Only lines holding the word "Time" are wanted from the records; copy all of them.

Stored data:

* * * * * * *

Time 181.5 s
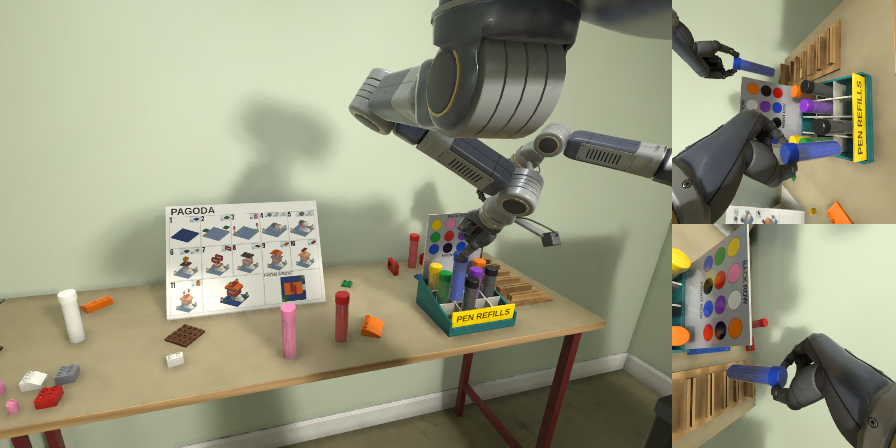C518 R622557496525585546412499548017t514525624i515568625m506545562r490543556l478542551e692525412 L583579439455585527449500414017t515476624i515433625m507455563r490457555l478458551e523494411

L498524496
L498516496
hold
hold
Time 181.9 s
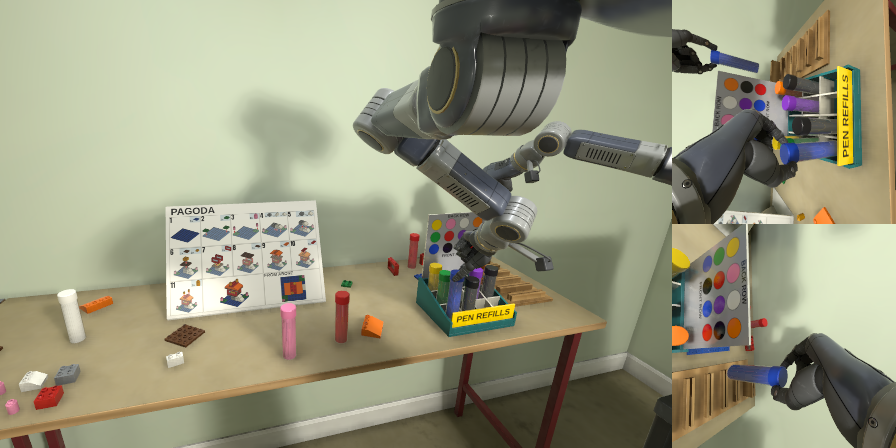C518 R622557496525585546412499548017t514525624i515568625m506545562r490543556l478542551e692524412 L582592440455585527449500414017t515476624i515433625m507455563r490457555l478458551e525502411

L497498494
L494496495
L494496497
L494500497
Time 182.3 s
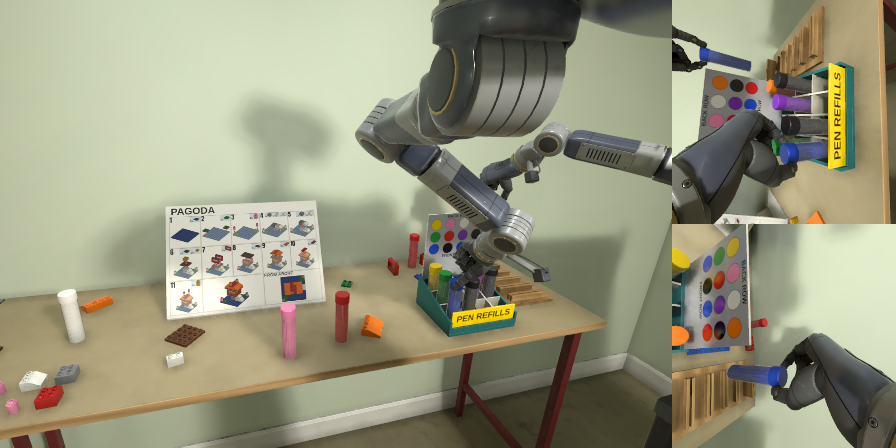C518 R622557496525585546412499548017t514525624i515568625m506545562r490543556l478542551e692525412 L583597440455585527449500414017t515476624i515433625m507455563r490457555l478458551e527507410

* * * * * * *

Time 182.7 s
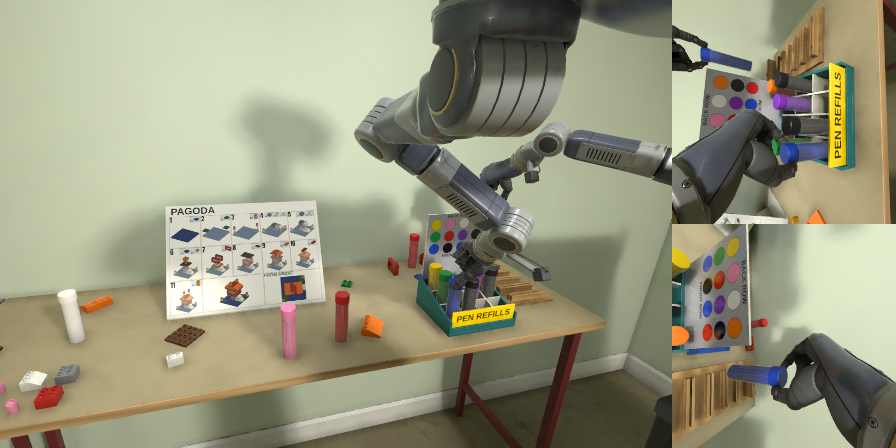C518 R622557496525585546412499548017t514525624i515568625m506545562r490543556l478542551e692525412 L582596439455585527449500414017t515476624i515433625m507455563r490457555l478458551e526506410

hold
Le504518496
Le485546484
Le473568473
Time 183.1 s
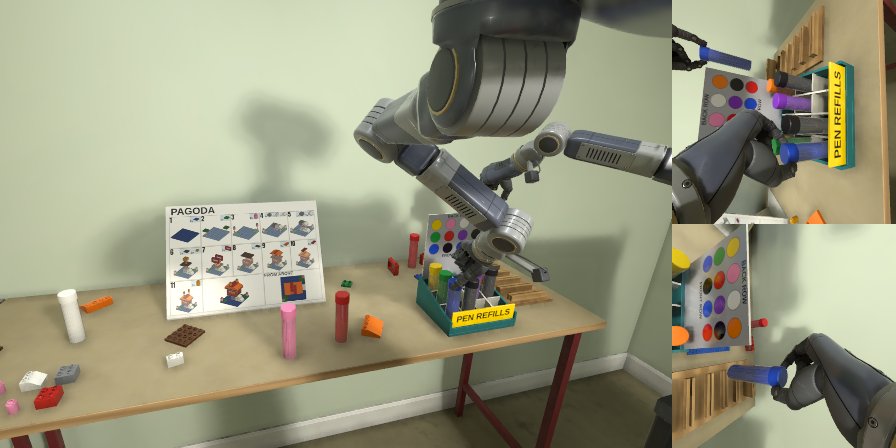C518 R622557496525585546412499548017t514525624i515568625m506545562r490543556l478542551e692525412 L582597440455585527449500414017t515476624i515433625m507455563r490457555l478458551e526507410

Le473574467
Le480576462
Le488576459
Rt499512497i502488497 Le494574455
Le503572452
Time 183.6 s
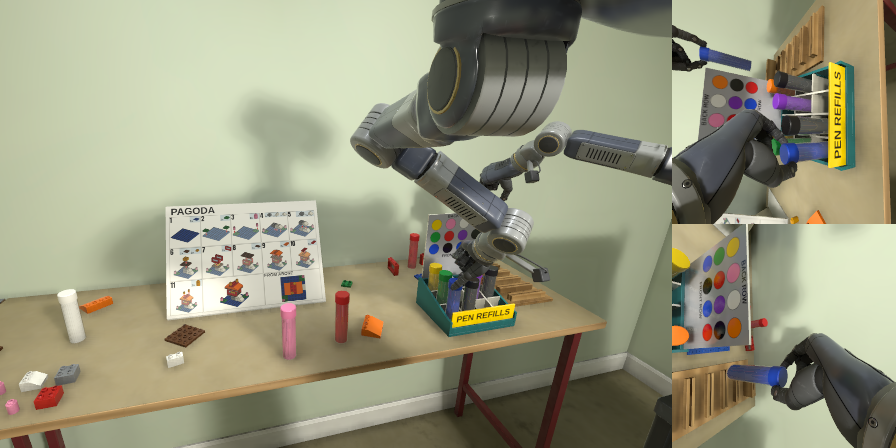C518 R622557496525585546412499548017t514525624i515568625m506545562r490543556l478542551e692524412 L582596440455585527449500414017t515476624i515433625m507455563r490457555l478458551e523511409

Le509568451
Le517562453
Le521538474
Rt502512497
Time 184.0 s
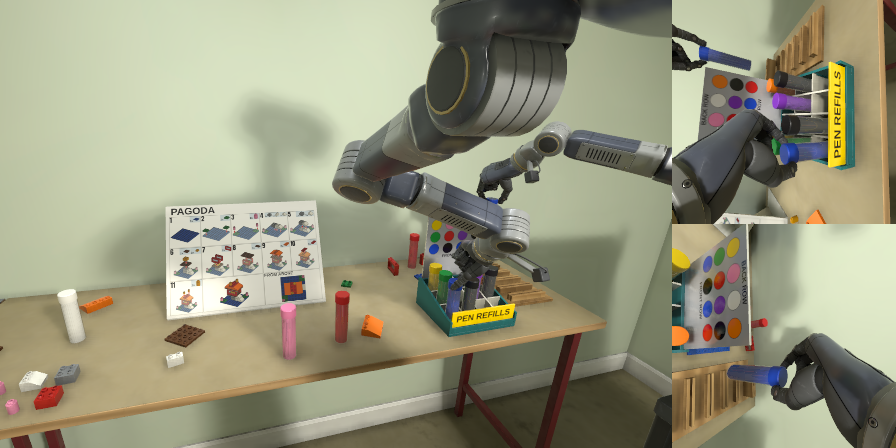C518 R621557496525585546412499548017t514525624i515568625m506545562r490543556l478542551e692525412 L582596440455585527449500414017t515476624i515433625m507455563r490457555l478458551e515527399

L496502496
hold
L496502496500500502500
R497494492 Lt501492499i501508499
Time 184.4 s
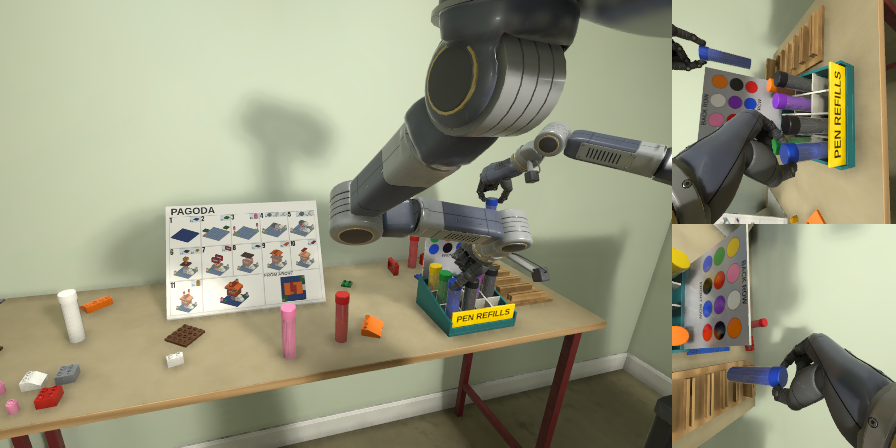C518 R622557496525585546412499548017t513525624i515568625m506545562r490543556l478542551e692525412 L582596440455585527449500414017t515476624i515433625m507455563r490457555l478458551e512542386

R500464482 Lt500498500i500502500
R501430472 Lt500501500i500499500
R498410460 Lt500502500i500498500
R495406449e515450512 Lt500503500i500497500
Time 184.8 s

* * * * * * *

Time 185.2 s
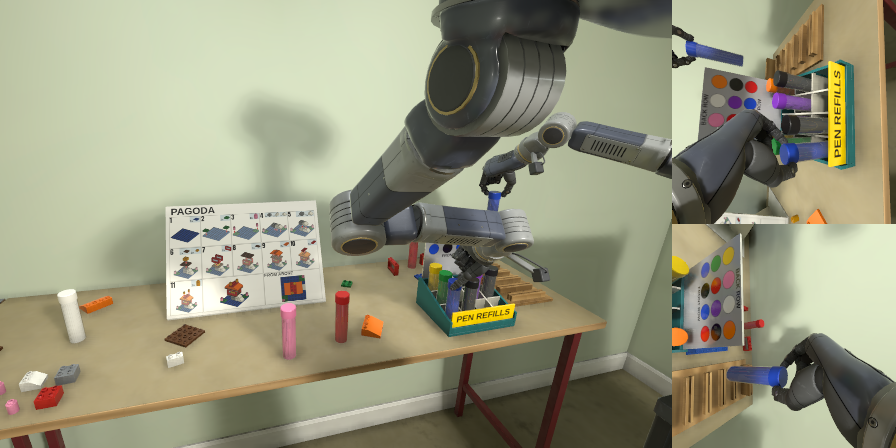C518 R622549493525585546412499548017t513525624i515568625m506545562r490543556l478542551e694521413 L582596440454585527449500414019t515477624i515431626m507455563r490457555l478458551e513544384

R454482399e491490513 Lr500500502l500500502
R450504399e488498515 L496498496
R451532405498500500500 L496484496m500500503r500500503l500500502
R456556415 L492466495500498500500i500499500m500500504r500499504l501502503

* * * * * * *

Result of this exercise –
Time 181.5 s
Time 181.9 s
Time 182.3 s
Time 182.7 s
Time 183.1 s
Time 183.6 s
Time 184.0 s
Time 184.4 s
Time 184.8 s
Time 185.2 s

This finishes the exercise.